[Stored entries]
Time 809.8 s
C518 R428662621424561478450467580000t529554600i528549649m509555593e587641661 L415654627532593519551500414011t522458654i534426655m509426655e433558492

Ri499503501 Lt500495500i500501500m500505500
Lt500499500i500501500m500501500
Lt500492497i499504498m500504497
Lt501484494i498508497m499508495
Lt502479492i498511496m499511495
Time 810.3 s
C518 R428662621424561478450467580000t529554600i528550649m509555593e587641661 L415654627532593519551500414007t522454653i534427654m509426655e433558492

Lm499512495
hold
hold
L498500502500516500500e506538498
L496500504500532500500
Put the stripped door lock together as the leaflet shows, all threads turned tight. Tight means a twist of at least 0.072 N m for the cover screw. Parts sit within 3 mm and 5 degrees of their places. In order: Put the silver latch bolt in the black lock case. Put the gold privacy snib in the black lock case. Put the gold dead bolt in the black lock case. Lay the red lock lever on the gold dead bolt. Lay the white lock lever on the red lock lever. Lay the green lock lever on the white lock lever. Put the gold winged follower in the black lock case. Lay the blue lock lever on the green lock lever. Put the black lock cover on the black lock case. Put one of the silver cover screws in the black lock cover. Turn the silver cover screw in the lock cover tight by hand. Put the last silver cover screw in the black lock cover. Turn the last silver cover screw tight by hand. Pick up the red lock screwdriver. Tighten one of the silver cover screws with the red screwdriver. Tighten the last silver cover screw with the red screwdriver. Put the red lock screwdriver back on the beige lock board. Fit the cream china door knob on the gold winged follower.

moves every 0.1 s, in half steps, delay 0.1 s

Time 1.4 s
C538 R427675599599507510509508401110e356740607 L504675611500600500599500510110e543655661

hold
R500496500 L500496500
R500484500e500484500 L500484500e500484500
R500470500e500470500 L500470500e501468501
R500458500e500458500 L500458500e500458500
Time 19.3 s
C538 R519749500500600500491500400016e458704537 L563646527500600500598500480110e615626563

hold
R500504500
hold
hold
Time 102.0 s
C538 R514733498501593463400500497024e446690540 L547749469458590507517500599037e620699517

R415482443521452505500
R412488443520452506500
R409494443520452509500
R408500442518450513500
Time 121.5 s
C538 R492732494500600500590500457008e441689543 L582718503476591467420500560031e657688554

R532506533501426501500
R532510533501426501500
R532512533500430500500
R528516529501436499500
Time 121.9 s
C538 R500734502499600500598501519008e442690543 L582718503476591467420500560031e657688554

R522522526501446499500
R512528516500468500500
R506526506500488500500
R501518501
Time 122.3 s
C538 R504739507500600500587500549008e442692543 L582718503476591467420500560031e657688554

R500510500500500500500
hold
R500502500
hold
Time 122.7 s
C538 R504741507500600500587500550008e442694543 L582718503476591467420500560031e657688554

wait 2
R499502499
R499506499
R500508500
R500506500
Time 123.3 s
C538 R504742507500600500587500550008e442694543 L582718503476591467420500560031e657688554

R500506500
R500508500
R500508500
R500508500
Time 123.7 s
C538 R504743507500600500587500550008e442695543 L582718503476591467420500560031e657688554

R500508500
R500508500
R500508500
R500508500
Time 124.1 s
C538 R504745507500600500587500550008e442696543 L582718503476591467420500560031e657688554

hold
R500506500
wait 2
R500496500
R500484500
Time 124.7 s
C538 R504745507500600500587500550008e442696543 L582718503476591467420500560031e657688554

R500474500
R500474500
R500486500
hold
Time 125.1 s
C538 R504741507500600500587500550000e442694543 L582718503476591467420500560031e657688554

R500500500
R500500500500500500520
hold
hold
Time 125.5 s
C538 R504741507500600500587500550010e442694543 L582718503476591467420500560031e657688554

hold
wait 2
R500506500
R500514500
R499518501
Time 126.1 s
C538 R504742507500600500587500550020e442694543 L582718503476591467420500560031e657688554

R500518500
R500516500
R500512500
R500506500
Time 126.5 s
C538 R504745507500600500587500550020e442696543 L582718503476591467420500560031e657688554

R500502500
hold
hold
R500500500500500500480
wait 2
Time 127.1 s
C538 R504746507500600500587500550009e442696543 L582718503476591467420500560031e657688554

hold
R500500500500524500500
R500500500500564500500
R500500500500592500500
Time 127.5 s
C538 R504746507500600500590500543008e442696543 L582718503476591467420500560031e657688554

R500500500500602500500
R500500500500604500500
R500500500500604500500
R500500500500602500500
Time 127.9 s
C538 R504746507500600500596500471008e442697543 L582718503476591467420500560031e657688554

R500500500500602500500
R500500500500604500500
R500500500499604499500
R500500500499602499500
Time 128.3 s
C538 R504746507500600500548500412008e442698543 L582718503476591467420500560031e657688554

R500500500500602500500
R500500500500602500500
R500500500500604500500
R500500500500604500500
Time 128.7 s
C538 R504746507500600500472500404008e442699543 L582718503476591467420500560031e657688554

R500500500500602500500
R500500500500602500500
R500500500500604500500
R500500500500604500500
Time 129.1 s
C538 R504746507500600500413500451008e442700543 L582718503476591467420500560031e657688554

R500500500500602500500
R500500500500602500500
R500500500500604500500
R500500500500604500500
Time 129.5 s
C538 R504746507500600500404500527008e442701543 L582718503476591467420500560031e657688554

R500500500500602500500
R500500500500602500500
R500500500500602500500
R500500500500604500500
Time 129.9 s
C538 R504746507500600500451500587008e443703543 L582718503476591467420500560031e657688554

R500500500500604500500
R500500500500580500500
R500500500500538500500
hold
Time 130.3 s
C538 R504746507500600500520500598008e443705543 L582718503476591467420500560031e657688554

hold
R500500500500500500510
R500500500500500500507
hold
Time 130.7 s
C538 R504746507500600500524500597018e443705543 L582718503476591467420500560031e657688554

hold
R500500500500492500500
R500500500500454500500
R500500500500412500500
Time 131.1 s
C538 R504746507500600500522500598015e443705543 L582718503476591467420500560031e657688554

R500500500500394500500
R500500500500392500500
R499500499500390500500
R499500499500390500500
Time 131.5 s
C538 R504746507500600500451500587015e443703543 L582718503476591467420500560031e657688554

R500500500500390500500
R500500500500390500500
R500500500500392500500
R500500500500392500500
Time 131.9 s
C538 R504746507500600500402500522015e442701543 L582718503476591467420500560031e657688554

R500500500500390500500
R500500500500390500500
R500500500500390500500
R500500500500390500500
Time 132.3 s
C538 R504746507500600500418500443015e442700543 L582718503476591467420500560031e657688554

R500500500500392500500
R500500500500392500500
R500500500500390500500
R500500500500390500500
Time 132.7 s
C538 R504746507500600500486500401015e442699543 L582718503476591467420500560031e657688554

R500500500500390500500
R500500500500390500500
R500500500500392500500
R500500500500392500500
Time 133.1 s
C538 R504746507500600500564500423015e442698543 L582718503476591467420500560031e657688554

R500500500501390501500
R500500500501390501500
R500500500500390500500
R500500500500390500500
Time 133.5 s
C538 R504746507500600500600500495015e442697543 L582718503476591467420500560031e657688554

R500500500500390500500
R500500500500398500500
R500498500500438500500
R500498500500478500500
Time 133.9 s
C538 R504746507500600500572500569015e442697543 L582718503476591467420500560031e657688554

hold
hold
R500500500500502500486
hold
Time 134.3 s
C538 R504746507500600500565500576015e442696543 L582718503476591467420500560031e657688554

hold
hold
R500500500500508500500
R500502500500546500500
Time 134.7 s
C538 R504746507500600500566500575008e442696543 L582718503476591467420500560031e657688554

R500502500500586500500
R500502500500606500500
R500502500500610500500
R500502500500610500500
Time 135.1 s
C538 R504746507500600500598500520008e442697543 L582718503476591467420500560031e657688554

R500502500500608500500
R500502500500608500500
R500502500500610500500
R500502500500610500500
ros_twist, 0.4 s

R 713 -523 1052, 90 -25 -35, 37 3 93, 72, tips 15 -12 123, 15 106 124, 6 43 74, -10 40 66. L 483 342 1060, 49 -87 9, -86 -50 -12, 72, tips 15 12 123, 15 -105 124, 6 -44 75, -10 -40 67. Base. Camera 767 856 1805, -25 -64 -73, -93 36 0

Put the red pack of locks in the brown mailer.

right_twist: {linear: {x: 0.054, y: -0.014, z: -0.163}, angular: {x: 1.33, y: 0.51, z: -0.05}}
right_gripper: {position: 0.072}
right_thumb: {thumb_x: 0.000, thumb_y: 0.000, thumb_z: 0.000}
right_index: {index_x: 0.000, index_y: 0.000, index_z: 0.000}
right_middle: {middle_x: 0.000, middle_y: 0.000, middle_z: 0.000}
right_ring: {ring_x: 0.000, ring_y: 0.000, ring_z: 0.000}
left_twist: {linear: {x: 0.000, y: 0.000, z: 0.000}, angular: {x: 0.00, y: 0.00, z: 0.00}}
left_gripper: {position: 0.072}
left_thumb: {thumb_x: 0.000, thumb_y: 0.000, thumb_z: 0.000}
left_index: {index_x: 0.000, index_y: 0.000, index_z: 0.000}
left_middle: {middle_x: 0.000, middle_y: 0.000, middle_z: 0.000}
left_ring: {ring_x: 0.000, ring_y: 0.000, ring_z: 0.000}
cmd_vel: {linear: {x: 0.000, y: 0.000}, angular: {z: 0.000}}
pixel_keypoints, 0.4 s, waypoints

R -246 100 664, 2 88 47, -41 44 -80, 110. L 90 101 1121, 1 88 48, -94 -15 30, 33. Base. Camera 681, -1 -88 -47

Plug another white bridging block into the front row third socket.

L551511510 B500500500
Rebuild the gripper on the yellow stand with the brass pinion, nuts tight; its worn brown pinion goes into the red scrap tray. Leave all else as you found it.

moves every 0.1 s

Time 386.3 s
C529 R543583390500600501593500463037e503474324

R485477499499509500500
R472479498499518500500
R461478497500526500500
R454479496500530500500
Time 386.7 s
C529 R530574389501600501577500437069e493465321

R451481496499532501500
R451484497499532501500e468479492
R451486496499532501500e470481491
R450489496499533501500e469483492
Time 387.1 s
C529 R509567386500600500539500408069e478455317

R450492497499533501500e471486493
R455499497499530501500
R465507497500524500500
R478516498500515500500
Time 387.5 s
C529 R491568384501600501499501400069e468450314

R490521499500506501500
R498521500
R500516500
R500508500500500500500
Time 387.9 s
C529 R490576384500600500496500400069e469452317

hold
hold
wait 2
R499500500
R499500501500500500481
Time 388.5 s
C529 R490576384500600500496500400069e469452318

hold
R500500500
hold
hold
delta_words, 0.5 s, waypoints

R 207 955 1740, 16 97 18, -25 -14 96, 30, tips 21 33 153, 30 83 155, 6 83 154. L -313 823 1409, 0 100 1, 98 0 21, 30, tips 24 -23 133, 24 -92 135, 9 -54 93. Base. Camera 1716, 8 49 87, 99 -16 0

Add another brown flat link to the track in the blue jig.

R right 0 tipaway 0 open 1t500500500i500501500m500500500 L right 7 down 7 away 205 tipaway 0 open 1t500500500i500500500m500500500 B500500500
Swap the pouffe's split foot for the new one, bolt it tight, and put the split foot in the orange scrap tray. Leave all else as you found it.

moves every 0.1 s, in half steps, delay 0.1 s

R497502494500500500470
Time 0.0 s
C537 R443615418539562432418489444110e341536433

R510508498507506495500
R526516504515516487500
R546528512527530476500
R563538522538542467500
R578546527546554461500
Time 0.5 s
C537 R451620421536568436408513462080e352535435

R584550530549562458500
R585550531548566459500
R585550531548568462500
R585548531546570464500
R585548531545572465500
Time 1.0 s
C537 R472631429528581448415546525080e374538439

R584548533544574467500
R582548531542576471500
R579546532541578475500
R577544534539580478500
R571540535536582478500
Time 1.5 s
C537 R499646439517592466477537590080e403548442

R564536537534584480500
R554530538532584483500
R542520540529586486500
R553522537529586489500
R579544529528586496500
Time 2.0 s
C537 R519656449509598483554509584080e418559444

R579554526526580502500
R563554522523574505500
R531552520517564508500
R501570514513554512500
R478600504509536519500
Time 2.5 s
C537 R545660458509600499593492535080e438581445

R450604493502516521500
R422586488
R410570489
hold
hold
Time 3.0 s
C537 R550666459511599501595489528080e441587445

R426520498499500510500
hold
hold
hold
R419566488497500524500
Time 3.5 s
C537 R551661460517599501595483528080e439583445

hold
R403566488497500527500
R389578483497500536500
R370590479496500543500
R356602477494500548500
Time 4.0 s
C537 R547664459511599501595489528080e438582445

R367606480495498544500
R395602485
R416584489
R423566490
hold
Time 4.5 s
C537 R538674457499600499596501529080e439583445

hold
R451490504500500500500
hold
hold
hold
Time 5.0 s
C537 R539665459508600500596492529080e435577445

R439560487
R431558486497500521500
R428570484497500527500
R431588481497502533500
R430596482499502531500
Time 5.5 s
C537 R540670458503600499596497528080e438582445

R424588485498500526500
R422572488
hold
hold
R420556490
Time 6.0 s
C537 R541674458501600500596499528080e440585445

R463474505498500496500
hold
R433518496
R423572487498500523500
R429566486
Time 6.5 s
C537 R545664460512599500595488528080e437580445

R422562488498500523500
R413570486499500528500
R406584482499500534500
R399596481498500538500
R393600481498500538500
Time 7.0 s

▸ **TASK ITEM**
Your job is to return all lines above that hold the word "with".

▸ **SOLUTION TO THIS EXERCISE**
Put the stripped door lock together as the leaflet shows, all threads turned tight. Tight means a twist of at least 0.072 N m for the cover screw. Parts sit within 3 mm and 5 degrees of their places. In order: Put the silver latch bolt in the black lock case. Put the gold privacy snib in the black lock case. Put the gold dead bolt in the black lock case. Lay the red lock lever on the gold dead bolt. Lay the white lock lever on the red lock lever. Lay the green lock lever on the white lock lever. Put the gold winged follower in the black lock case. Lay the blue lock lever on the green lock lever. Put the black lock cover on the black lock case. Put one of the silver cover screws in the black lock cover. Turn the silver cover screw in the lock cover tight by hand. Put the last silver cover screw in the black lock cover. Turn the last silver cover screw tight by hand. Pick up the red lock screwdriver. Tighten one of the silver cover screws with the red screwdriver. Tighten the last silver cover screw with the red screwdriver. Put the red lock screwdriver back on the beige lock board. Fit the cream china door knob on the gold winged follower.
Rebuild the gripper on the yellow stand with the brass pinion, nuts tight; its worn brown pinion goes into the red scrap tray. Leave all else as you found it.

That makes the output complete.